The blog was down this morning – a computer at WordPress identified it as a source of spam or some such thing. Having been raised Catholic, my first move was to examine my conscience – have I used copyrighted photos? Offended people? And second thoughts – blogging is such a merry-go-round, nothing ever changes, hardly anyone reads or thinks independently, and those who do know who they are.
And, of course, I was frustrated that some unknown person somewhere had such power over me. I hate it when people have power over me!!! I pay $99 a year for a domain name and was under the impression I owned my content here. Apparently not.
Anyway, all’s well, but I will be more careful about copyrights and stuff. That was a jolt. And I will be nicer. Starting now.
My wife’s son works for a company that has four season tickets directly behind the third base dugout at Wrigley Field. Yesterday we got to use them. It is as close as I have ever been to a major league game. Interesting too that the people around us seemed like everyday people, no one rich and famous. Those folks are probably behind the glass walls high up above.
The beer vendors came around every two minutes, but we only wanted water. That vendor never showed. The lines were so deep underneath that it would have taken half an hour to get waited on. And anyway, it would have been $10 for two Aquifinas.
But we did not have to pee, the whole time, saving another half an hour.
I was given a choice last night of movies to watch, Zero Dark Thirty (recommended) or Mad Max (1980). I chose Mad Max thinking it would be a better portrayal of real life and have a little more accurate historical content.
Mel Gibson was so young, barely recognizable, but a stud. He fills the screen like few actors can. I’ve long forgiven him for his bout with anger and letting true things slip, and hope he is busy making movies.
We took a boat trip yesterday, the Chicago Architectrual Tour. I expected it to be interesting, and was not disappointed. I am at a loss for words to describe the genius, ingenuity and “imagine-it-so-make-it-so” engineering ability of our fellow humans.
At the same time, surrounded by such genius, I wonder why the same people are so easily fooled by false flag events and political lies, large and small. Things we know to be physically impossible are believed with credulous blank stares. Lame explanations by authority figures are not just swallowed whole, but with great enthusiasm.
Part of it is faith. We are raised from the cradle to believe in our government and institutions.

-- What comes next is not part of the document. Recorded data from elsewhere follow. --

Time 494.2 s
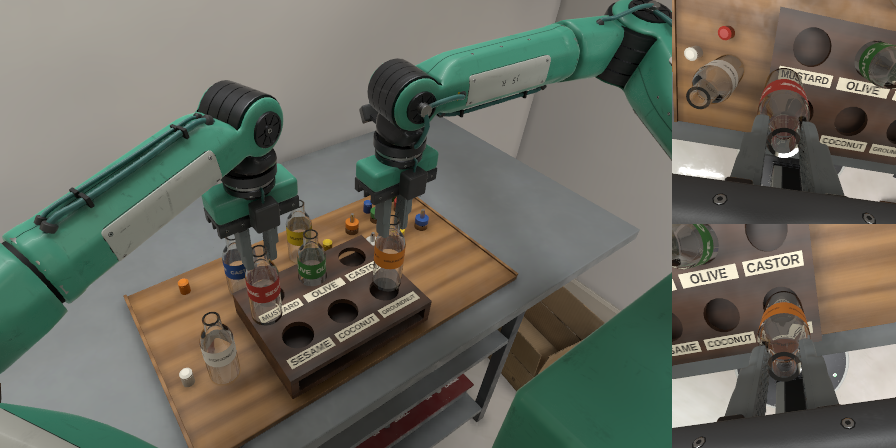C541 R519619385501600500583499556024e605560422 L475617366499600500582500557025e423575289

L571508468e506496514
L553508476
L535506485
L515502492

The notion that they would so boldly lie to us is impossible to accept. Doubt requires setting aside a life of fables. The implications of doing that are too severe to contemplate.
Another part was voiced by Alexis de Tocqueville in the 1830s:
It is extremely difficult to obtain a hearing from men living in democracies, unless it be to speak to them of themselves. They do not attend to the things said to them, because they are always fully engrossed with the things they are doing. For indeed few men are idle in democratic nations; life is passed in the midst of noise and excitement, and men are so engaged in acting that little remains to them for thinking. I would especially remark that they are not only employed, but that they are passionately devoted to their employments. They are always in action, and each of their actions absorbs their faculties: the zeal which they display in business puts out the enthusiasm they might otherwise entertain for idea.”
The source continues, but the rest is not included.